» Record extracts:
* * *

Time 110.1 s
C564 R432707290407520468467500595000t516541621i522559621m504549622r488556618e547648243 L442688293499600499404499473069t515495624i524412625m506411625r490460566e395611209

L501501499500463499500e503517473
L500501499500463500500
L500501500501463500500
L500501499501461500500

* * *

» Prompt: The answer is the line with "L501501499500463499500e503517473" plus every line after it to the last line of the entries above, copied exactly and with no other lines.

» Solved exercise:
L501501499500463499500e503517473
L500501499500463500500
L500501500501463500500
L500501499501461500500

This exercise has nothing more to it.